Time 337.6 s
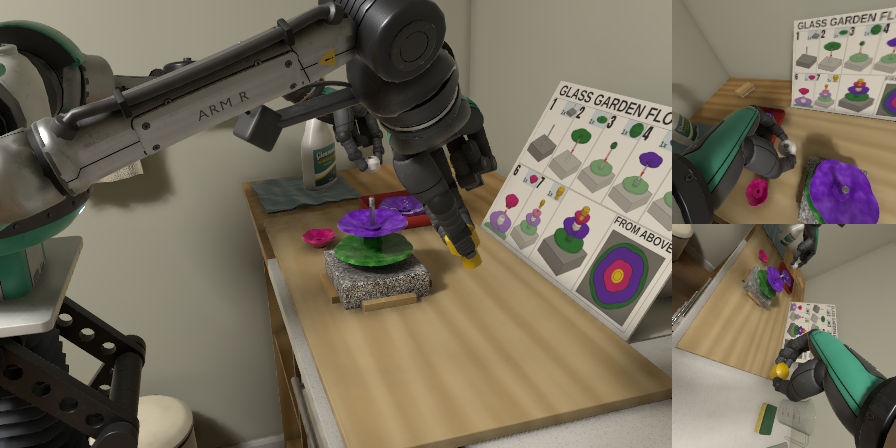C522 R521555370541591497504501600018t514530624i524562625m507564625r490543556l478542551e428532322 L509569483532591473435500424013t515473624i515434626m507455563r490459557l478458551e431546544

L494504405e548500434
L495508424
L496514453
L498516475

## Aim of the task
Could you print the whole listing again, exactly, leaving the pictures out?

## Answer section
Time 337.6 s
C522 R521555370541591497504501600018t514530624i524562625m507564625r490543556l478542551e428532322 L509569483532591473435500424013t515473624i515434626m507455563r490459557l478458551e431546544

L494504405e548500434
L495508424
L496514453
L498516475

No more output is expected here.